Outro texto belo de recepção de Primeiras Estórias (1962), encontrado no acervo João Guimarães Rosa no IEB e retirado dos anexos da tese de 2014. Este escrito por Dinah Silveira de Queiroz, que estava em uma viagem a Moscou quando leu o lançamento de Rosa e fez considerações maravilhosas.
Foto do recorte encontrado no Fundo JGR no IEB |
MOSCOU – Como começa no escritor essa tal nostalgia? – Perguntaram-me, aqui em Moscou, pois correu um zumbido entre pessoas que ela chegava a dar enjoo de estomago, dor de cabeça, distração no trabalho, mau gênio e às vezes até uma pontinha de febre. Tal pergunta nascia de uma conversa em que se tratava seriamente do fenômeno. Alguns usavam tranquilizantes,outros se encharcavam de música brasileira, ainda outros simplesmente se obstinavam a folhear velhos álbuns com menininhas em jardins mães serenas. É preciso não caçoar da nostalgia – ela existe. Ouvi que russos ai também a sentem. A mesma insônia, a mesma moleza com o calor, aqui tocada pelo recolhimento do frio. E a gente se envergonhando no Brasil perante os que se ressentem da falta da neve. – ‘Pois olhe, meu amigo, verão maior do que este eu passei na Espanha’! Aqui, cidadãos procurarão convercer-nos de que frio, frio mesmo, é da Áustria. Mas voltando à pergunta:’Como começa essa tal nostalgia?’ Direi que ela chega meio imperceptivelmente, quando principiamos a enfeitar demasiado nossa vida quotidiana no Brasil. A tal ponto, que o insólito ruído da Avenida Copacabana,bem lembrado de longe, vira a mais alegre das sinfonias. Remédio para nostalgia? Sim,conheço paliativos; um deles será, por exemplo, ler o gostosíssimo livro de Guimarães Rosa, Primeiras Estórias , editado pelo nosso caro José Olympio e festejado por Luiz Jardim e sua pena feiticeira.

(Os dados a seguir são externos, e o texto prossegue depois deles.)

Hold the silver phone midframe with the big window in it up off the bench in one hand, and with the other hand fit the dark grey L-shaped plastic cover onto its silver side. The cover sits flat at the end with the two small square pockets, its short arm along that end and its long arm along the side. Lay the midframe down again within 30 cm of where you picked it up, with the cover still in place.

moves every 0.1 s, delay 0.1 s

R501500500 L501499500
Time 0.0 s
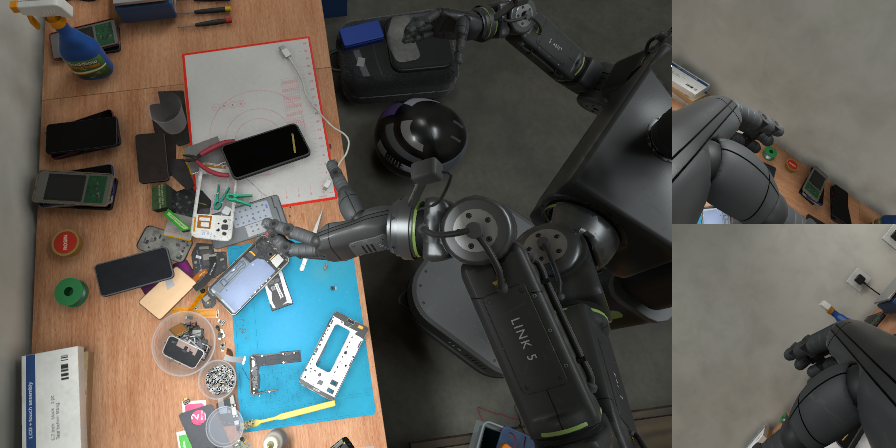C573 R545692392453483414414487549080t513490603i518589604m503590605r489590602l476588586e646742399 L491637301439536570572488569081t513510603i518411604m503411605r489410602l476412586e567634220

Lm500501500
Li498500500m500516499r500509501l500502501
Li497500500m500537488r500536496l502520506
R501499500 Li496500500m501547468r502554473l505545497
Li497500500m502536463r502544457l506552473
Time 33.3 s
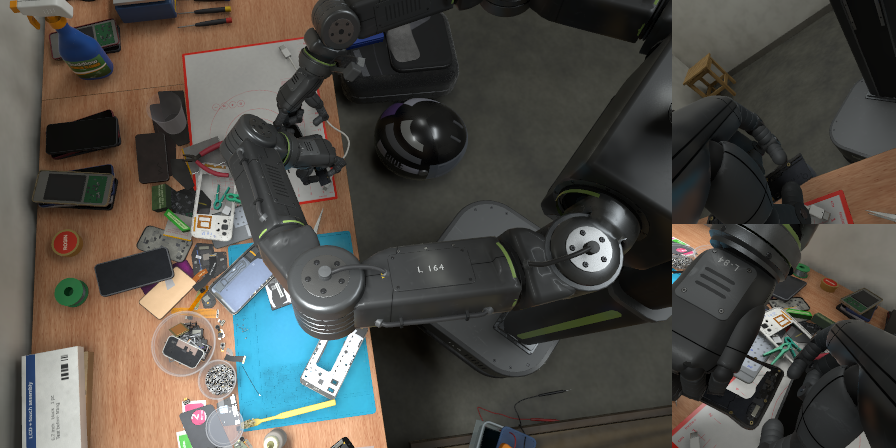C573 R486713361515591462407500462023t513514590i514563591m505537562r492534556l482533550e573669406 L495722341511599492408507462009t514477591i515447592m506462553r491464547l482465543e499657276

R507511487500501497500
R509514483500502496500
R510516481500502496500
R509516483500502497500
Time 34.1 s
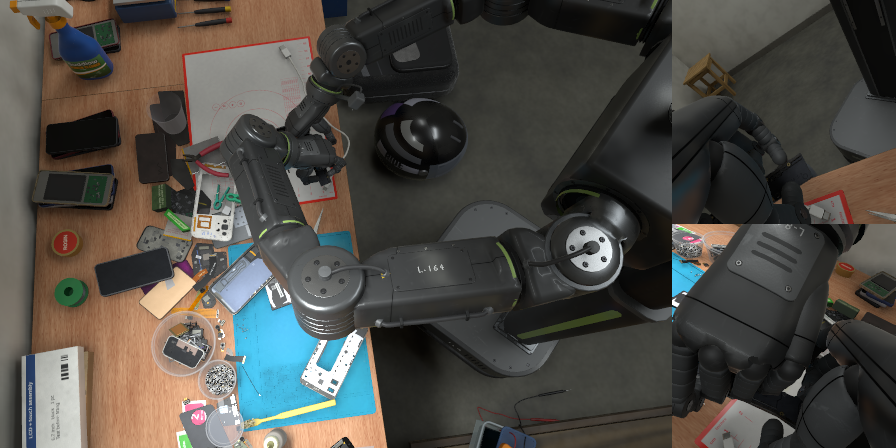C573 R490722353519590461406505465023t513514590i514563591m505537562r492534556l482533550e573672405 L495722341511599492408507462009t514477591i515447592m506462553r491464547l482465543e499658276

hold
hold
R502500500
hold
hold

Convém que se peça a algum amigo de boa voz para ir lendo. Então Guimarães Rosa se faz canto da Pátria. Seus bandidos, suas santinhas, seus personagens cercados de mistérios – e vai ver tudo isto é encantamento simples – pertencem aos ‘causos’, isto é, às ‘Estórias’ contadas e não lidas. Tudo tem graça, tudo é apetitoso, tudo faz nascer em mim a longíqua menina que ainda sem saber ler chupava a ficção por um canudo :’Conta mais!’ – e se tornava um monstrinho devorador de histórias. Agora, quieta, os olhos cravados no rodopiar das lentas pétalas brancas que caem manso na paisagem , atravesso o campo branco de neve, abro os olhos para os façanhudos irmãos Dagobé, penetro na misteriosa casa onde Guimarães Rosa montou sua maquininha de assombro e construiu um italiano misterioso que tinha um cavalo empalhado, o pudor de um irmão doente, e morreu por ter feito de verdade, como se desencantado.
Conheço, pois, algum remédio para nostalgia. E pena que ele aqui se torne racionado, porque ‘Estórias’ como essas, de Guimarães Rosa, bem nos conduzem ao Brasil melhor que existe. Todo ele feito de graça e de cor, e que a gente ama ainda melhor assim de longe, com a perspectiva infinita da distância e a ressonância tão íntima da nostalgia.